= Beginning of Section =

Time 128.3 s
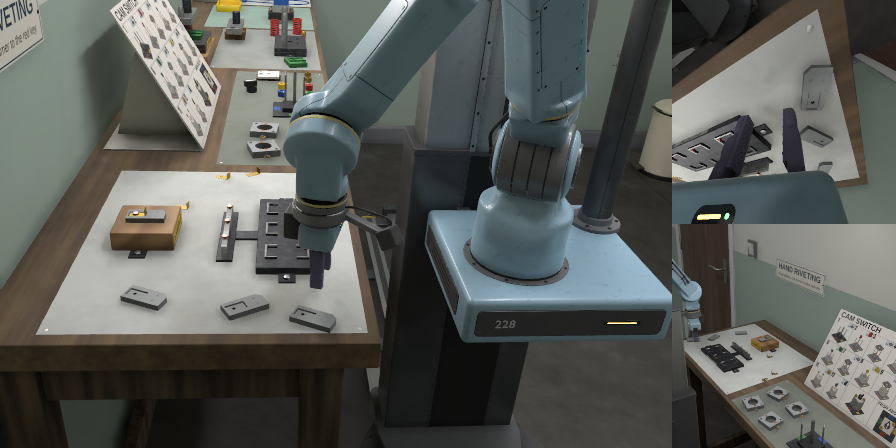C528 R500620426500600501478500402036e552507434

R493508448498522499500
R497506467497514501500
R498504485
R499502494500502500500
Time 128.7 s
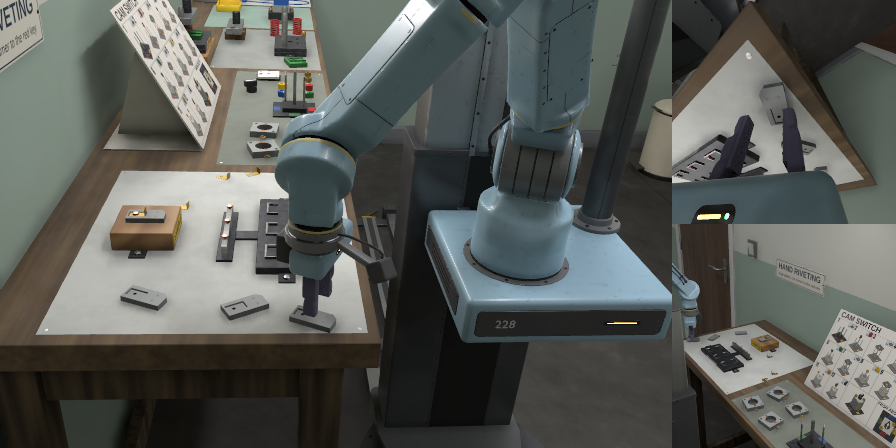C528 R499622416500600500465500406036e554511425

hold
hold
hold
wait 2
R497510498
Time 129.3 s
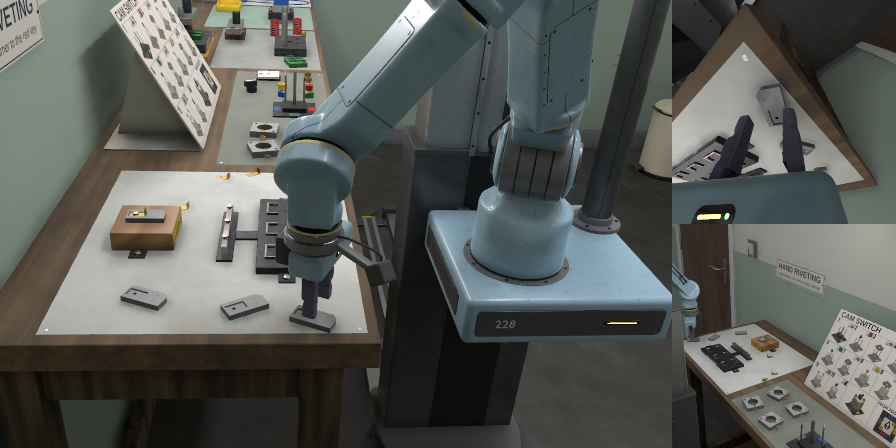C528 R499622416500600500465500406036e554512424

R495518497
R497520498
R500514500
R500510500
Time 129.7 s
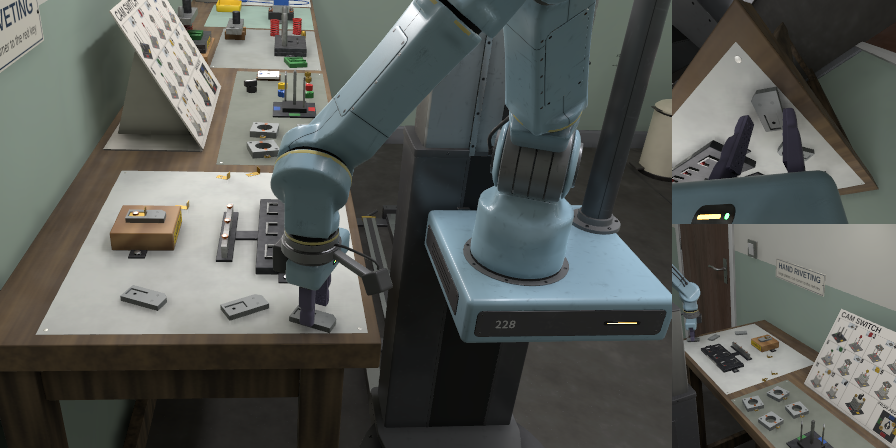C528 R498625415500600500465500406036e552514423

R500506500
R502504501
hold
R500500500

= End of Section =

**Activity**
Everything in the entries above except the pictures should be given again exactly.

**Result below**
Time 128.3 s
C528 R500620426500600501478500402036e552507434

R493508448498522499500
R497506467497514501500
R498504485
R499502494500502500500
Time 128.7 s
C528 R499622416500600500465500406036e554511425

hold
hold
hold
wait 2
R497510498
Time 129.3 s
C528 R499622416500600500465500406036e554512424

R495518497
R497520498
R500514500
R500510500
Time 129.7 s
C528 R498625415500600500465500406036e552514423

R500506500
R502504501
hold
R500500500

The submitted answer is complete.